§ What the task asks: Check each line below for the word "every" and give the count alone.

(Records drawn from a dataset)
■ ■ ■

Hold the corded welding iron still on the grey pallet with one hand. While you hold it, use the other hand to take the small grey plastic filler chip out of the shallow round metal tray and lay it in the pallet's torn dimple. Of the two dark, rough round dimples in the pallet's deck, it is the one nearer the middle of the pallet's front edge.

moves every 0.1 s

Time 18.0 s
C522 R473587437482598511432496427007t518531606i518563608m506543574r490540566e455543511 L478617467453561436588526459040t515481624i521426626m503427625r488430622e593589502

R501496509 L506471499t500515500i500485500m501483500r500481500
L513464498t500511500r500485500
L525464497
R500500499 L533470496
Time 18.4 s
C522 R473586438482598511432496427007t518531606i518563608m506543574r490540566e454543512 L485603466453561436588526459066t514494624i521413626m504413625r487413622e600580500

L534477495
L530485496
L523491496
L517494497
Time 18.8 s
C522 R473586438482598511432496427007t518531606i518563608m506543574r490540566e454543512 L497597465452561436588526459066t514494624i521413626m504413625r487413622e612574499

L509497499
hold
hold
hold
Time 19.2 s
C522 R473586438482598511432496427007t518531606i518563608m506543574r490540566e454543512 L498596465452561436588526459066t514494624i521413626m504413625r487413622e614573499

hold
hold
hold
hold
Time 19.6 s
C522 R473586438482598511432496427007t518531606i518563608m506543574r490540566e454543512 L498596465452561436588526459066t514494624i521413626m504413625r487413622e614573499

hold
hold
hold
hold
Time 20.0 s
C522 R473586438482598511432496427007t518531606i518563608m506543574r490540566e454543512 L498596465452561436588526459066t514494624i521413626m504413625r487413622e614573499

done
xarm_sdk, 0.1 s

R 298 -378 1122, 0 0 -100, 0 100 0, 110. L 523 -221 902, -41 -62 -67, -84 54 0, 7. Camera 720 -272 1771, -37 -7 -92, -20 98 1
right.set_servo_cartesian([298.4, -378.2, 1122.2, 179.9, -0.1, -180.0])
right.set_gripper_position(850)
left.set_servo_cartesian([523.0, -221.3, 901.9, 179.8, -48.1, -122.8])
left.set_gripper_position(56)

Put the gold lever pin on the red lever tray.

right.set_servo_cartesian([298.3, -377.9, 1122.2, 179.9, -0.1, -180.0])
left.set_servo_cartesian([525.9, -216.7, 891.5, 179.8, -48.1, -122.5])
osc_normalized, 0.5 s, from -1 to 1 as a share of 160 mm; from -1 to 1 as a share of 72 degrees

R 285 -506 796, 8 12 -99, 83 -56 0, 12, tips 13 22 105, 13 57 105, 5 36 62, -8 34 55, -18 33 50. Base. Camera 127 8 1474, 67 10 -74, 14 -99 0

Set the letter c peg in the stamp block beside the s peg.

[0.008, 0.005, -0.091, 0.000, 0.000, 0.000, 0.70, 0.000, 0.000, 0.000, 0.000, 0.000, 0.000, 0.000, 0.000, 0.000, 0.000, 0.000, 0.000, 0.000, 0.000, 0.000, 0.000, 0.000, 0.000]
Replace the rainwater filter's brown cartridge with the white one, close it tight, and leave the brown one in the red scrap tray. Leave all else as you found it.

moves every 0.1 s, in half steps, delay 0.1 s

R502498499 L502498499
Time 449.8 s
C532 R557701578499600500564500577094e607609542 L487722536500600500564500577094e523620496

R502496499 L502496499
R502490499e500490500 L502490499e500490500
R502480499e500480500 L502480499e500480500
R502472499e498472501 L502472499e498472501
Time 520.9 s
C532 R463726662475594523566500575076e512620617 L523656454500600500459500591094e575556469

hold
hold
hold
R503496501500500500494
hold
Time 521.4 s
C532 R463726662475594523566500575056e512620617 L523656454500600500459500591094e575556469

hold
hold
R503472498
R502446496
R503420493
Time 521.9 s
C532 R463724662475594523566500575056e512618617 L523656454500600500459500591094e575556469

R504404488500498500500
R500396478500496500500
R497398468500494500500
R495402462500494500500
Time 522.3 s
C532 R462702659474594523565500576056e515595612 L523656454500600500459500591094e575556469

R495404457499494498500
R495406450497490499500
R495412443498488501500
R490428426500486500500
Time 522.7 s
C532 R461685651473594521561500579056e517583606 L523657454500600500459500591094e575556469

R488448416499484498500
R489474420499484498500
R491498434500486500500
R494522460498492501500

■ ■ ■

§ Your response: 2